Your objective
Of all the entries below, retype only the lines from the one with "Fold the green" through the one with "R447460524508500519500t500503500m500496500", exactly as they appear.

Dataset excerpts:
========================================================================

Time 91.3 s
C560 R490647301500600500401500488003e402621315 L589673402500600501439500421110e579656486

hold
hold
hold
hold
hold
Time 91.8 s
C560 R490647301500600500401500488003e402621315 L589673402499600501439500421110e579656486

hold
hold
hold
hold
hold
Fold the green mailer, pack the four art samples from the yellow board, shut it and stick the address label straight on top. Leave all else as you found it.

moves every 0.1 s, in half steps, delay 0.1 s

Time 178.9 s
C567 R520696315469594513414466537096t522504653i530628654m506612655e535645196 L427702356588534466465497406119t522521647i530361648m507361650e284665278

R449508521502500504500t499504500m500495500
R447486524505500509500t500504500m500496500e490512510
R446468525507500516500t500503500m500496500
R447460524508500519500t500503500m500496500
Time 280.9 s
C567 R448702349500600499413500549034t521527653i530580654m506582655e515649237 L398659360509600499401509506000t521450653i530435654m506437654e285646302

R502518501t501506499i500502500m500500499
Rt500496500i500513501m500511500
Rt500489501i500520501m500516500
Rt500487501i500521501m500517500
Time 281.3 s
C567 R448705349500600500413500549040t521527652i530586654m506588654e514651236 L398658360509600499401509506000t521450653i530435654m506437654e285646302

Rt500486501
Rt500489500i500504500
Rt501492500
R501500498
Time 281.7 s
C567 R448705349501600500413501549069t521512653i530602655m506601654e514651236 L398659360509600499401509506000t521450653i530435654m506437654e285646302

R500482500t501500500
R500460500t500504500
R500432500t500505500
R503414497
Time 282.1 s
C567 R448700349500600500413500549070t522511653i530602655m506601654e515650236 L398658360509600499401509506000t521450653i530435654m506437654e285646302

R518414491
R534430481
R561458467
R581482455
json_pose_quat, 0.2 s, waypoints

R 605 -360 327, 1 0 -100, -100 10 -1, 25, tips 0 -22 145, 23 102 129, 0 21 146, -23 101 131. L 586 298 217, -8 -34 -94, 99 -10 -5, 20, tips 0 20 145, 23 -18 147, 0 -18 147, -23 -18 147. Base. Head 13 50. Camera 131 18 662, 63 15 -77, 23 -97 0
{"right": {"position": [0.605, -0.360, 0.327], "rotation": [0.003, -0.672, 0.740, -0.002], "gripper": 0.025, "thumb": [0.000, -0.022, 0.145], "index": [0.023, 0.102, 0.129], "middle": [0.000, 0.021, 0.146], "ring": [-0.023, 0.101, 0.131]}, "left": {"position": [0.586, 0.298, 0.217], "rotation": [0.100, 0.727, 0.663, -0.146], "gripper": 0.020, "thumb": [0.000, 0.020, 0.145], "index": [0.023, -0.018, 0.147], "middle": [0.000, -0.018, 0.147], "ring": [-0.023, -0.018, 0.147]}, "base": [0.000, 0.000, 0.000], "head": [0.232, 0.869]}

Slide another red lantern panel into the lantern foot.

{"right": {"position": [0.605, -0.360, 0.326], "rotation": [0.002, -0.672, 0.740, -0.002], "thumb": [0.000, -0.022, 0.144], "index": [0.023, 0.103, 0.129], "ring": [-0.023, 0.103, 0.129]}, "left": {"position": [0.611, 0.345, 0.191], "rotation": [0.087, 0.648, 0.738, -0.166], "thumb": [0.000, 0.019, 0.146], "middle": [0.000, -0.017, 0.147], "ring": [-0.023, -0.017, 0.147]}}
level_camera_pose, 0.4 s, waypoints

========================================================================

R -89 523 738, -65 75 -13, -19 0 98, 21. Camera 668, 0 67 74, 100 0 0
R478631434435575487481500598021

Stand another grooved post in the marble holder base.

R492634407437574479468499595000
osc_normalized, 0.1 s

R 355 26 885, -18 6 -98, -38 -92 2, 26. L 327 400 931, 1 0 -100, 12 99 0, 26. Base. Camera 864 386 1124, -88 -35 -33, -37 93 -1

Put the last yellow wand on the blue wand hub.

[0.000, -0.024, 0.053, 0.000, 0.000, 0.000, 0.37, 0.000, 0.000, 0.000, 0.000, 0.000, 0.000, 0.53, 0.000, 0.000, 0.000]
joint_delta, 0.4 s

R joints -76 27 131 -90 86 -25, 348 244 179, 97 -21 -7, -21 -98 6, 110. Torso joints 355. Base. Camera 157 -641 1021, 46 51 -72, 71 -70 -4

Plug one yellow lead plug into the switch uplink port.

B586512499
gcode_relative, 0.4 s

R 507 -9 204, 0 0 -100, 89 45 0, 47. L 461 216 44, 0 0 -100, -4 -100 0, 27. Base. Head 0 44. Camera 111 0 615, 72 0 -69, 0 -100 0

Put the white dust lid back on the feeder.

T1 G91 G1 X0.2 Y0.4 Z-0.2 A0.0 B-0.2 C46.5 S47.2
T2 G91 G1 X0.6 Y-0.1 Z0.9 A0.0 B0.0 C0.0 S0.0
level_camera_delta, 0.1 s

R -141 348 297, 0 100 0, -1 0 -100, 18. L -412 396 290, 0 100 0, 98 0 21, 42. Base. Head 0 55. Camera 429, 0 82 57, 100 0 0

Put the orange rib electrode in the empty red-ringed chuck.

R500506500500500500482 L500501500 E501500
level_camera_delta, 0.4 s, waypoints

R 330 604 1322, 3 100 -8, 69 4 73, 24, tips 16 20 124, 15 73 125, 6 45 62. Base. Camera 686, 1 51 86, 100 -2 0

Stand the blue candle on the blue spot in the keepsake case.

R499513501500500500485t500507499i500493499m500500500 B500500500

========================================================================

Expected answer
Fold the green mailer, pack the four art samples from the yellow board, shut it and stick the address label straight on top. Leave all else as you found it.

moves every 0.1 s, in half steps, delay 0.1 s

Time 178.9 s
C567 R520696315469594513414466537096t522504653i530628654m506612655e535645196 L427702356588534466465497406119t522521647i530361648m507361650e284665278

R449508521502500504500t499504500m500495500
R447486524505500509500t500504500m500496500e490512510
R446468525507500516500t500503500m500496500
R447460524508500519500t500503500m500496500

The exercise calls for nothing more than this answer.